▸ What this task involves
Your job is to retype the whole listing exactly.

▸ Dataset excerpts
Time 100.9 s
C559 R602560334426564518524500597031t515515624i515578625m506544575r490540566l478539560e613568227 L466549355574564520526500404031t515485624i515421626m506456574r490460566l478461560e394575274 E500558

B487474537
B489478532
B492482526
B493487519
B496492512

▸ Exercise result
Time 100.9 s
C559 R602560334426564518524500597031t515515624i515578625m506544575r490540566l478539560e613568227 L466549355574564520526500404031t515485624i515421626m506456574r490460566l478461560e394575274 E500558

B487474537
B489478532
B492482526
B493487519
B496492512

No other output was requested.